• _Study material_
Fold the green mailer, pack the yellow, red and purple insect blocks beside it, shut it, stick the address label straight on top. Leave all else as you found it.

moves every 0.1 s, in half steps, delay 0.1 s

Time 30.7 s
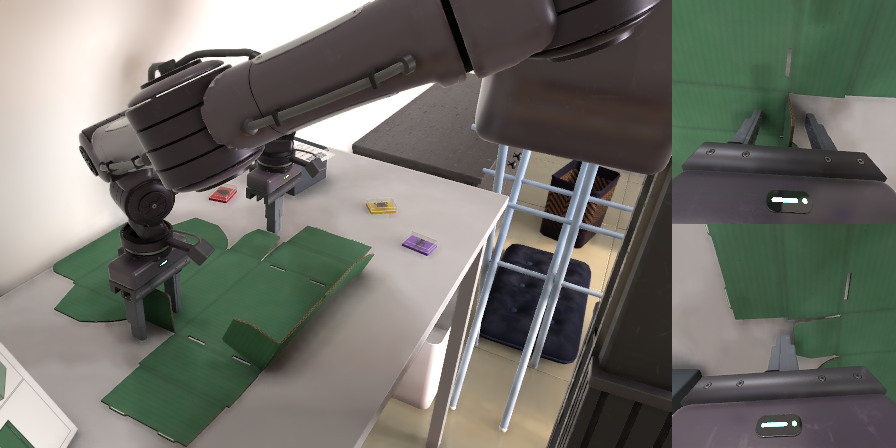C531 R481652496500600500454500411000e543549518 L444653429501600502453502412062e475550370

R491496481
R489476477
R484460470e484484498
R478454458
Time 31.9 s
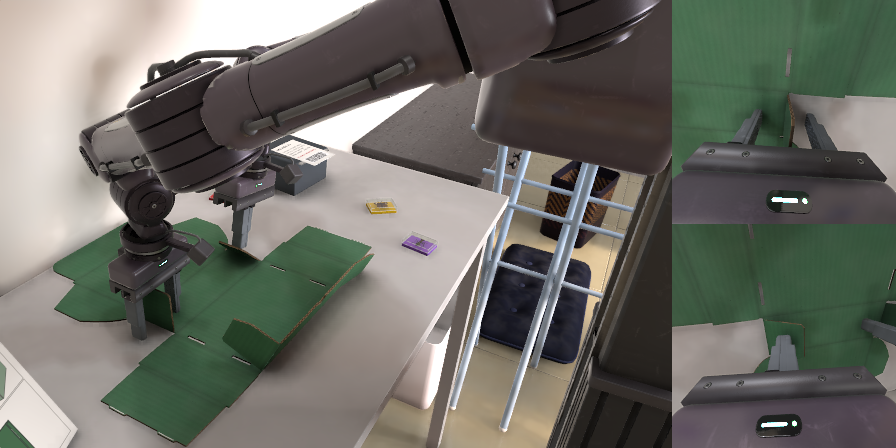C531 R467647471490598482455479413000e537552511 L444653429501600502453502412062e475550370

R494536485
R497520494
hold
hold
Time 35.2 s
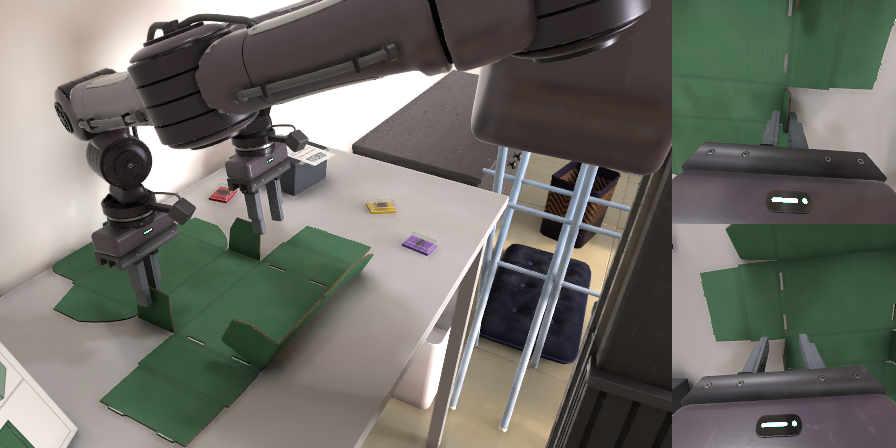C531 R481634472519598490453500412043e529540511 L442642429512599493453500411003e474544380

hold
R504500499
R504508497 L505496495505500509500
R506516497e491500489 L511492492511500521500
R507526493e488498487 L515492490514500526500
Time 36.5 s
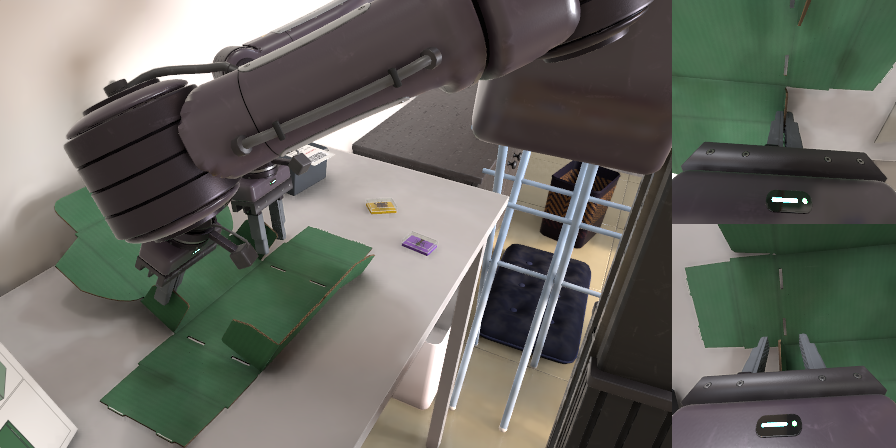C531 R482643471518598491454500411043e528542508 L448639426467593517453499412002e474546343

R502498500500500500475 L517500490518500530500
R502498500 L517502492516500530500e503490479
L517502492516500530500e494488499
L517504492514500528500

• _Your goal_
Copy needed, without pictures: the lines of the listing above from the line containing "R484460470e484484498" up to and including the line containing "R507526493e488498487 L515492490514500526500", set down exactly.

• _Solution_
R484460470e484484498
R478454458
Time 31.9 s
C531 R467647471490598482455479413000e537552511 L444653429501600502453502412062e475550370

R494536485
R497520494
hold
hold
Time 35.2 s
C531 R481634472519598490453500412043e529540511 L442642429512599493453500411003e474544380

hold
R504500499
R504508497 L505496495505500509500
R506516497e491500489 L511492492511500521500
R507526493e488498487 L515492490514500526500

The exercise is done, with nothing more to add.